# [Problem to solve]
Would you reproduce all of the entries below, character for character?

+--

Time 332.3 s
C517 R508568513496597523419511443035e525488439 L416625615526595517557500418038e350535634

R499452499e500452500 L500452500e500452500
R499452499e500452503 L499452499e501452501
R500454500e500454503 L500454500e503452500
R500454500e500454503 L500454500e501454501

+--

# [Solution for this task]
Time 332.3 s
C517 R508568513496597523419511443035e525488439 L416625615526595517557500418038e350535634

R499452499e500452500 L500452500e500452500
R499452499e500452503 L499452499e501452501
R500454500e500454503 L500454500e503452500
R500454500e500454503 L500454500e501454501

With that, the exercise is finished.